Fernão Dias, o domador dos indios Goianás, proprietario opulento e chefe de uma grande familia em S. Paulo, sabendo que ficara incompleta aquella missão, que o rei lhe havia tanto recommendado, resolveu a offerecer seus serviços ao governo, em 1672, para continuar as pesquizas pelo sertão, á sua custa exclusivamente.

Organizou assim uma grande bandeira, da qual fizeram parte, entre outros destemidos sertanistas, os notaveis bandeirantes Mathias Cardoso de Almeida, Garcia Rodrigues Paes e Manoel da Borba Gato, esses ultimos filho e genro de Fernão Dias.

Essa numerosa bandeira, semelhante a um pequeno exercito, poz-se a caminho para o sertão, partindo de S. Paulo a 21 de julho de 1671 e seguindo rumo de sul para o norte, com itinerario diverso das outras que a precederam. Foi verdadeiramente essa a bandeira que abriu communicação permanente entre a porção povoada do Brazil e a parte do territorio nacional que veio a constituir o actual Estado de Minas Geraes, onde habitamos.

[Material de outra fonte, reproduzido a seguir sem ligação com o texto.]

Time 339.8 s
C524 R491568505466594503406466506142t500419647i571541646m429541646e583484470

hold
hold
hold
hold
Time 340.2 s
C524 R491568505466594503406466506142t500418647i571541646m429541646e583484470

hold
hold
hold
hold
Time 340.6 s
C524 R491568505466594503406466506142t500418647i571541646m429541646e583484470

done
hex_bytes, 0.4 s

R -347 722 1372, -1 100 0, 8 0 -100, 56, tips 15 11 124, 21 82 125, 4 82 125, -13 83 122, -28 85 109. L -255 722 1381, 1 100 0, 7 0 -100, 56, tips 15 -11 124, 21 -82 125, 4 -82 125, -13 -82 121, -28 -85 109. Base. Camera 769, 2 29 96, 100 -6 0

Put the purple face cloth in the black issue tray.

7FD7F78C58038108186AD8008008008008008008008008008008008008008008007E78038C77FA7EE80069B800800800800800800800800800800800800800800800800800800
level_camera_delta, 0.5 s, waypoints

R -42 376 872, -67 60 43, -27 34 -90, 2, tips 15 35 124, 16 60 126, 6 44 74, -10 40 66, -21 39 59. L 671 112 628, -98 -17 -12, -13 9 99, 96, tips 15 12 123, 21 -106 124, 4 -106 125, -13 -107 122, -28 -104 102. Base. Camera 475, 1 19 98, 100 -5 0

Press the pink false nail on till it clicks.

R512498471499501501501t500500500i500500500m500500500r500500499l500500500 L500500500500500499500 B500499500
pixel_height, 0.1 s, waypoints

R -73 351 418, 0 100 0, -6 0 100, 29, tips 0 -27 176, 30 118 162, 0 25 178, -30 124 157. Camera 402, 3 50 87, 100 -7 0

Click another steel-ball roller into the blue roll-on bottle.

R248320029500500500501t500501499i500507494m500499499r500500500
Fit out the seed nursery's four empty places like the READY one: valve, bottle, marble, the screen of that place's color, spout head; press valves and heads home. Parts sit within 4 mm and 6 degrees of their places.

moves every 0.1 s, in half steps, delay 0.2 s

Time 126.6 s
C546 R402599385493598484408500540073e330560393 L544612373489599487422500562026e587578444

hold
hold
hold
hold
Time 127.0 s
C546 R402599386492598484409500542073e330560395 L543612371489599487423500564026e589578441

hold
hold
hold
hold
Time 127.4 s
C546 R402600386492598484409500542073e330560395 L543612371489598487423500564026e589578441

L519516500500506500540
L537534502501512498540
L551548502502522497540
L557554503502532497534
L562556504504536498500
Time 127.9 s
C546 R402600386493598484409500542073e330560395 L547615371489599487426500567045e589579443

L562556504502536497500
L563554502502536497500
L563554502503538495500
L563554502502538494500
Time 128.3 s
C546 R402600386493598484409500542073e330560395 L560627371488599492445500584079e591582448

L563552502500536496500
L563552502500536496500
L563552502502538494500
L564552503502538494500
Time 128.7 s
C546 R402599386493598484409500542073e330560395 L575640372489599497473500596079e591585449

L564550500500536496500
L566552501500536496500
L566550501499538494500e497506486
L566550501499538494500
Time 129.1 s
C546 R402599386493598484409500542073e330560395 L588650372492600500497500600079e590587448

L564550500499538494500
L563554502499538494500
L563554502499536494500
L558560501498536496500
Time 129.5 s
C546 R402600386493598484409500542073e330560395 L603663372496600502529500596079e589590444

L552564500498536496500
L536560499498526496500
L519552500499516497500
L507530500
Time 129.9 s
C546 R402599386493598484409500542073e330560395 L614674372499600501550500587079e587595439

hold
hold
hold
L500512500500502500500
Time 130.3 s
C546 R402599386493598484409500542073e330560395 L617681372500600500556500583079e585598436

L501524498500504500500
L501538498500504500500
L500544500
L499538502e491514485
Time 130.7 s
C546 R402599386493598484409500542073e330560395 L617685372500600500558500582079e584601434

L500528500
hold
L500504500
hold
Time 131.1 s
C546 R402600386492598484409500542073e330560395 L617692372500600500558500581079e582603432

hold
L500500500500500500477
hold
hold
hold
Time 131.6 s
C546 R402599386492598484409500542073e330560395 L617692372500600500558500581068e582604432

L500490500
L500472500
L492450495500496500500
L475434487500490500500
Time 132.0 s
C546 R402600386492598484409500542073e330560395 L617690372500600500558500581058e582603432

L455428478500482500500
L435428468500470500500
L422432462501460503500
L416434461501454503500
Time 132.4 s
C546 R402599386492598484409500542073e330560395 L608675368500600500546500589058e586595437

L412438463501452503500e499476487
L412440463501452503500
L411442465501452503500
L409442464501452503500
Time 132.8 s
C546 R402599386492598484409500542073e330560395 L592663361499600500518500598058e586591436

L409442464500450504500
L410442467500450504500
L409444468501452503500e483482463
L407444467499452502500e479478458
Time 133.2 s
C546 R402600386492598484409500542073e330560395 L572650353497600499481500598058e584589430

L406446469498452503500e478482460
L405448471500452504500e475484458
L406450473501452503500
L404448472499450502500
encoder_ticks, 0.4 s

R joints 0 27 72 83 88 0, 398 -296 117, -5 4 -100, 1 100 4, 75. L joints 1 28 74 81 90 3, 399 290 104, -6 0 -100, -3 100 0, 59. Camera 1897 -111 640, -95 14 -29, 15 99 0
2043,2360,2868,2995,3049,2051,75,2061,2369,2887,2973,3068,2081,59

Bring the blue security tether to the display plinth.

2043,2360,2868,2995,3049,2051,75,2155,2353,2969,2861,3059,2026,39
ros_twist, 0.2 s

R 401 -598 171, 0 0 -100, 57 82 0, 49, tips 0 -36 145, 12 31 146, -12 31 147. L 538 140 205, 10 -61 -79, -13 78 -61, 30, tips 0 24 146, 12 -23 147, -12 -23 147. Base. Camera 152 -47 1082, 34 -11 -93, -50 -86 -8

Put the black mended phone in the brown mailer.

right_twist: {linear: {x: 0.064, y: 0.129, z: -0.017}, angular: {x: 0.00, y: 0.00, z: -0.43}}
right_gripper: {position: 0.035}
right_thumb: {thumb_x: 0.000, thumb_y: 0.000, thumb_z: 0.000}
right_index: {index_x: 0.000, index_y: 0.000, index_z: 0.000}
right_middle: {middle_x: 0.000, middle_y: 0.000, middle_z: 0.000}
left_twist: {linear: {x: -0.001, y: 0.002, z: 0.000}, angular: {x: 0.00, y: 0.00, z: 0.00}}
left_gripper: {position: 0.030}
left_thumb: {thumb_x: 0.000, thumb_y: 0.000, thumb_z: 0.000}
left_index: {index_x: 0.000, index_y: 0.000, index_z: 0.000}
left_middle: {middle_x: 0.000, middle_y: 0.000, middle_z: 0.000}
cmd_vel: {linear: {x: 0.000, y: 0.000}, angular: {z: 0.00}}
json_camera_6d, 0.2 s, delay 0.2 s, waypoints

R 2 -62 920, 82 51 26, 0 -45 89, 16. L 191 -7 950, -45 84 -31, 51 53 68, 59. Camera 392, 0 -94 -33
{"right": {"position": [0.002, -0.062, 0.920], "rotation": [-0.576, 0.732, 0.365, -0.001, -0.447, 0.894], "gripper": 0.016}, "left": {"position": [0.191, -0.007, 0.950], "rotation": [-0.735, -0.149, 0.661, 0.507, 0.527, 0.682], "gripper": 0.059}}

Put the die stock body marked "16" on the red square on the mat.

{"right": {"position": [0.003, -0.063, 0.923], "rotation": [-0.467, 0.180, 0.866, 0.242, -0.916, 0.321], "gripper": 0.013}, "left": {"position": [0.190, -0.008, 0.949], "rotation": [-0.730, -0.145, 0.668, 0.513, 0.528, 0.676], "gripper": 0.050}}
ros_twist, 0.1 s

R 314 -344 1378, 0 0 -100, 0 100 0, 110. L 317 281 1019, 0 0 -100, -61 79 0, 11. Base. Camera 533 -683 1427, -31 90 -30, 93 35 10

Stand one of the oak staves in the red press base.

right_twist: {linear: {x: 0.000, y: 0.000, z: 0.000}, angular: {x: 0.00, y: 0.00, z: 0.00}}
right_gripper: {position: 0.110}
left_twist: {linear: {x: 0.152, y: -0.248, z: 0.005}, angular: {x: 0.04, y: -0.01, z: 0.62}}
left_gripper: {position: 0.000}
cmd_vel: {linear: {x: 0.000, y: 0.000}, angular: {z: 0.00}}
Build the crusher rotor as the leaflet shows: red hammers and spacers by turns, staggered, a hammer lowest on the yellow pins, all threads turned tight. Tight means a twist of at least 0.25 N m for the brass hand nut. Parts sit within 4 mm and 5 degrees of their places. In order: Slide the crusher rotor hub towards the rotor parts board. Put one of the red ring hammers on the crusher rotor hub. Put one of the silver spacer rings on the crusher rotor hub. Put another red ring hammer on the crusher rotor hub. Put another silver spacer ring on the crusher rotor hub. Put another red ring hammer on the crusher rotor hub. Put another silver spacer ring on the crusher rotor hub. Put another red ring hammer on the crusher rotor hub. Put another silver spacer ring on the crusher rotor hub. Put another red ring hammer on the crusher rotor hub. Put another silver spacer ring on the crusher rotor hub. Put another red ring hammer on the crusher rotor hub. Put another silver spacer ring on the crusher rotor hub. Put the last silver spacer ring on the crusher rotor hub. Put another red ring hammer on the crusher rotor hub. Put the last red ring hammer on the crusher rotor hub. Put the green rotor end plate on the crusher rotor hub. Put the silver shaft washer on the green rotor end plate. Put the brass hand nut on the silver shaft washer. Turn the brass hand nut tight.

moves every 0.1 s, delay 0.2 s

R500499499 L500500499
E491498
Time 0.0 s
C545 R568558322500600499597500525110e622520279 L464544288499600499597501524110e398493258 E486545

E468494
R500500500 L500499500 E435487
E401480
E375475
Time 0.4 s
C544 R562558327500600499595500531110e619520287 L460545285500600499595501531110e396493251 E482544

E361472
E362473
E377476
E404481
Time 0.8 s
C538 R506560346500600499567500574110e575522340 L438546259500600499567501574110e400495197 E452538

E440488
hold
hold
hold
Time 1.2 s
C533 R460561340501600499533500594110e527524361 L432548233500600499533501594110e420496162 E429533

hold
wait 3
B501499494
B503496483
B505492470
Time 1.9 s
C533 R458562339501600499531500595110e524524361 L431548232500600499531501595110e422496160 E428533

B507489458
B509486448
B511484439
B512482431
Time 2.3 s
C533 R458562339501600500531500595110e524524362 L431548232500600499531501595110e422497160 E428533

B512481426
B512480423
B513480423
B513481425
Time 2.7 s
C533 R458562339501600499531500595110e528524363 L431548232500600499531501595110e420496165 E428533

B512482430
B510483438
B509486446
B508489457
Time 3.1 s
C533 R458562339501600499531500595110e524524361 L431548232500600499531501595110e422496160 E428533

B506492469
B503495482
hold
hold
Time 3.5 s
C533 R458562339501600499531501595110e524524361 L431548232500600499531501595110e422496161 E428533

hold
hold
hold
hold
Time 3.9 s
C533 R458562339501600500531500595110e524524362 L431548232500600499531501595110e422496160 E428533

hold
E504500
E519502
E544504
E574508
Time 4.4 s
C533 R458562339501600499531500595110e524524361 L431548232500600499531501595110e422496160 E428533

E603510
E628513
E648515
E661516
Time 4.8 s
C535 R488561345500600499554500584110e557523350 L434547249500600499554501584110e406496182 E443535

A bandeira de Fernão Dias atravessou a serra da Mantiqueira; foi ter ao Rio das Mortes, nas proximidades de Ibituruna, perto da confluencia daquelle com o Rio Grande; seguiu dahi para os lados do Rio Paraopeba ou Parahipipeba como se lê nos documentos paulistas; atravessou esse rio e foi em demanda da Lagoa Santa, fixando-se no Sumidouro, onde Fernão Dias permaneceu perto de quatro annos, até reconstituir sua bandeira, que jà se achava esphacelada e quasi extincta pelas luctas e trabalhos que supportou. Do Sumidouro seguiu Fernão Dias para o norte; atravessou a serra do Espinhaço, transpoz os rios Itacambira, Jequitinhonha, Arassuahy, Itamarandiba e foi até encontrar os vestigios dos trabalhos de Marcos de Azeredo, o qual suppoz haver encontrado esmeraldas na região banhada pelos rios Jequitinhonha, Arassuahy, Gravatá, Setubal, Lufa, Calhau, Piauhy e Urubú. Depois de sete annos de penosas fadigas, vencendo obstaculos e trabalhos reputados insuperaveis, regressava Fernão Dias victorioso, quando falleceu nas margens, do Rio Guahicuhy ou Rio das Velhas, victima das febres e doenças que trouxera do sertão percorrido.